Magnetic field and magnetic induction spatial distribution and stress-magnetic variation models of natural gas pipelines magnetized

Abstract

This study investigates the numerical relationship between the magnetic properties of pipeline steel and the stress-magnetic induction in natural gas pipelines through magnetic simulation and experimental research, based on multi-physical field coupling. A finite-element models for magnetomechanical interactions in natural gas pipelines, constructed from steel grades X52, X56, X60, X65, X70, and X80, was developed utilizing COMSOL Multiphysics software. The simulations were conducted under seven different internal pressures (0 MPa, 2 MPa, 4 MPa, 6 MPa, 8 MPa, 10 MPa, and 12 MPa) and three pipe diameters (300 mm, 406 mm, and 670 mm).

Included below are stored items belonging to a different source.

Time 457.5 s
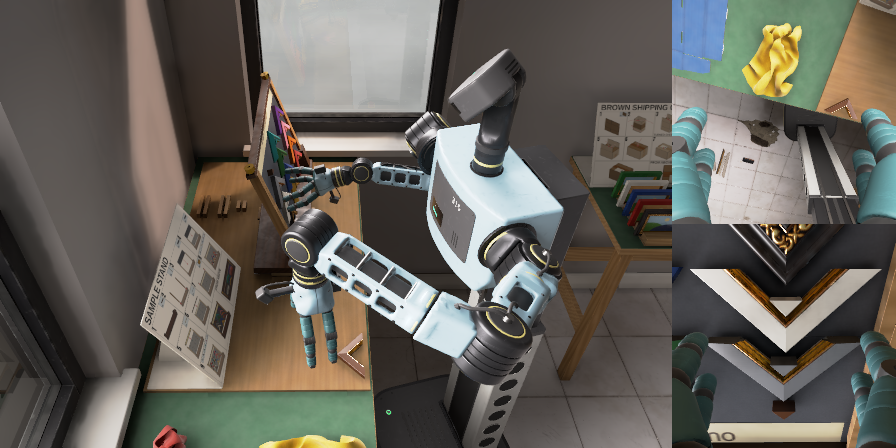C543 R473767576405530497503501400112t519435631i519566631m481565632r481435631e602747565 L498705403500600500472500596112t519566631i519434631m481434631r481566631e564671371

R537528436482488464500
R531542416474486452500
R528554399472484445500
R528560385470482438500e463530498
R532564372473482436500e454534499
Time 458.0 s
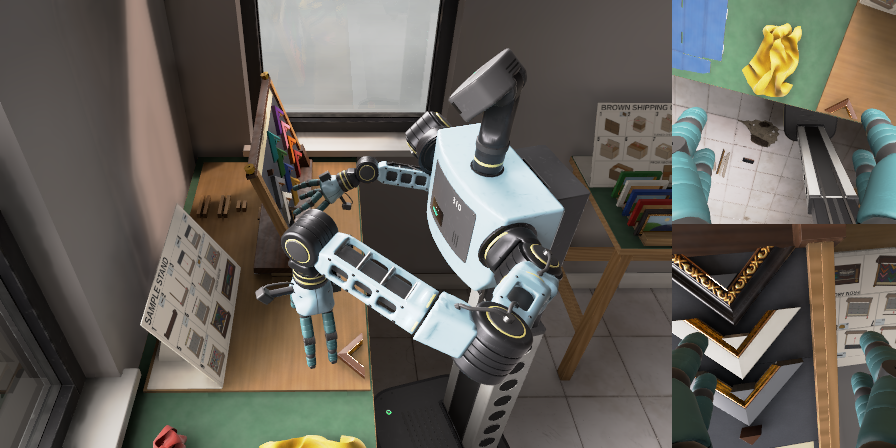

These simulations facilitate the analysis of magnetic field and magnetic induction distributions within the spatial area of the pipelines. The study also examined the technical parameters for magnetization saturation across the various steel grades. A numerical relationship curve of stress and magnetic induction relative to pipeline length, termed the σB-L curve, was established. The reliability of the simulation results and the numerical model was validated using pipelines made from X80 and X70 steel grades. The findings confirm that the characteristics of the saturated magnetic field distribution and magnetic induction in natural gas pipelines are consistent across different steel grades. A consistent linear relationship exists between the peak internal pressure of the pipeline and the magnetic flux density. Additionally, under locally uniform magnetic fields, the trends in stress and magnetic induction density changes are parallel both along the length and across the cross-sectional direction of the pipeline. The σB-L curve accurately represents the magnetic coupling relationship. Experimental validation indicated that the σB-L curve derived from the numerical simulations provides high accuracy in assessing the magnetic-coupling stress, with a maximum error of less than 5%. This establishes a reliable theoretical basis for non-destructive, online stress detection in operational natural gas pipelines.